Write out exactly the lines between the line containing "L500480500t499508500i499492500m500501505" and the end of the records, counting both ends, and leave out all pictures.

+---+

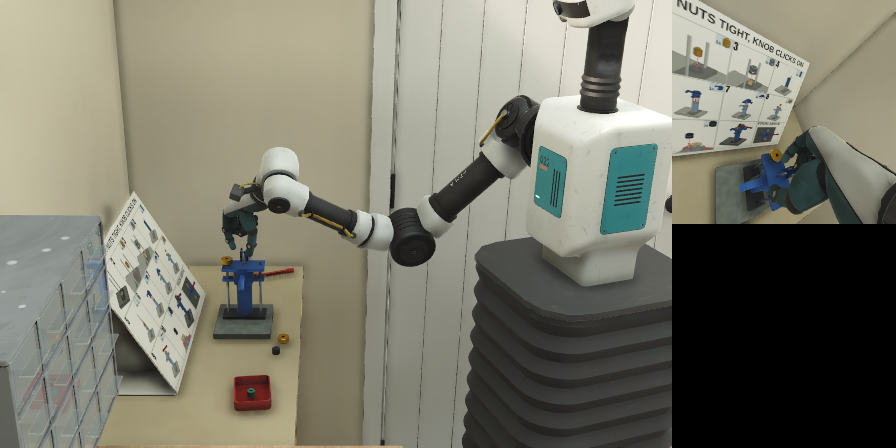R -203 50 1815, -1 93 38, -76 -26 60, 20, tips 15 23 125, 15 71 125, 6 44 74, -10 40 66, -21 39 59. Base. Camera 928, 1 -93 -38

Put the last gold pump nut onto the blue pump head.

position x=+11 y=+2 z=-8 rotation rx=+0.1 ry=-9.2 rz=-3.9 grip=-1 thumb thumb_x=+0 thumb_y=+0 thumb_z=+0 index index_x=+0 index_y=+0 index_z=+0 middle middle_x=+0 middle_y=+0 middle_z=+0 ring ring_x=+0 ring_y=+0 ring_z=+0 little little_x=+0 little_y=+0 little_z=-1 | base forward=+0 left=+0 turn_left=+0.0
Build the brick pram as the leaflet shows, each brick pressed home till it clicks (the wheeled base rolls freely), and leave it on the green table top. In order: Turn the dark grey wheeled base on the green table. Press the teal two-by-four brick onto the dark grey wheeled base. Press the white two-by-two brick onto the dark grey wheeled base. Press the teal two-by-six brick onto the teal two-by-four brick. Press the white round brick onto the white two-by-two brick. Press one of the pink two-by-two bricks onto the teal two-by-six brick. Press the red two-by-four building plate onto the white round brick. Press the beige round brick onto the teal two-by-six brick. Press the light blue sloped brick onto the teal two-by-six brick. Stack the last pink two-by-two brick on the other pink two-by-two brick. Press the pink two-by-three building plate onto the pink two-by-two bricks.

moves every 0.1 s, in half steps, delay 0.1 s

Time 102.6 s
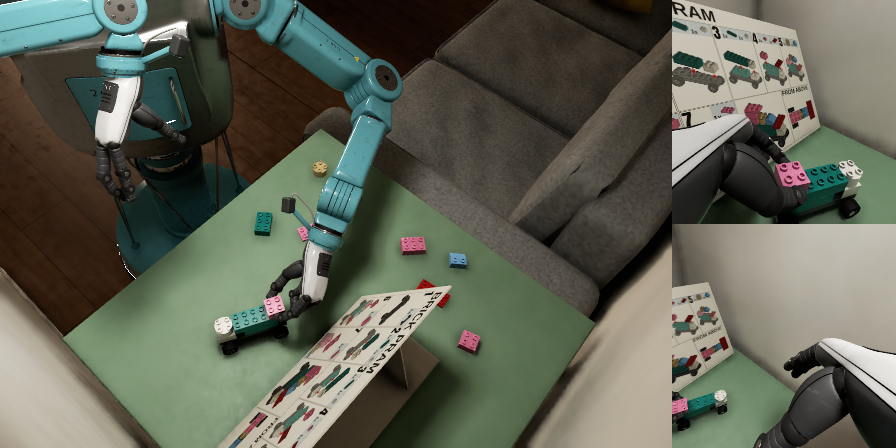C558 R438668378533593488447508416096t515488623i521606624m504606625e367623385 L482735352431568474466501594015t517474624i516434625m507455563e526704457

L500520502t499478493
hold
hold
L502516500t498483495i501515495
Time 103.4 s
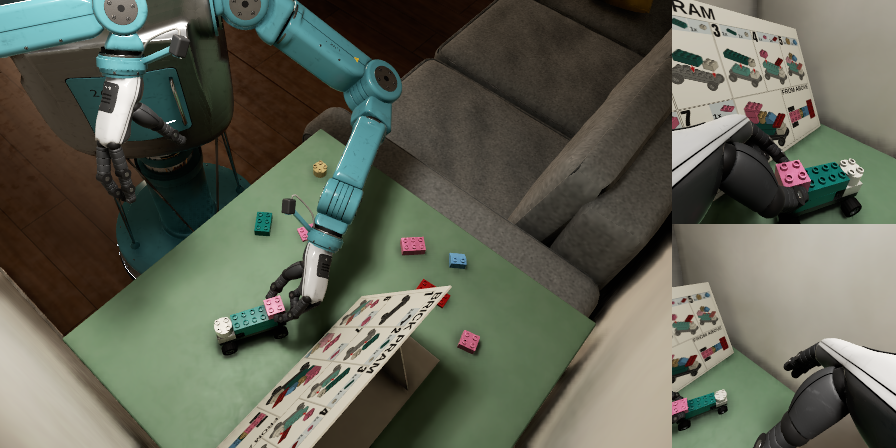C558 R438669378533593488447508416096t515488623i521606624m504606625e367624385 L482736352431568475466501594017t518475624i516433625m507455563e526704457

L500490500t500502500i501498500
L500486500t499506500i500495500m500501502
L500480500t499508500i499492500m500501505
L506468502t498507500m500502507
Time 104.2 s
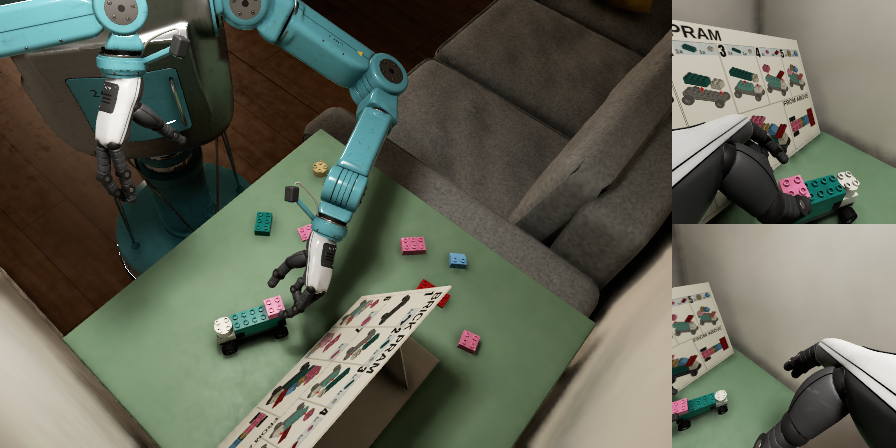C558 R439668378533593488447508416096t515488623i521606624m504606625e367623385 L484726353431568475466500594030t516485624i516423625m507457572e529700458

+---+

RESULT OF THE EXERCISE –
L500480500t499508500i499492500m500501505
L506468502t498507500m500502507
Time 104.2 s
C558 R439668378533593488447508416096t515488623i521606624m504606625e367623385 L484726353431568475466500594030t516485624i516423625m507457572e529700458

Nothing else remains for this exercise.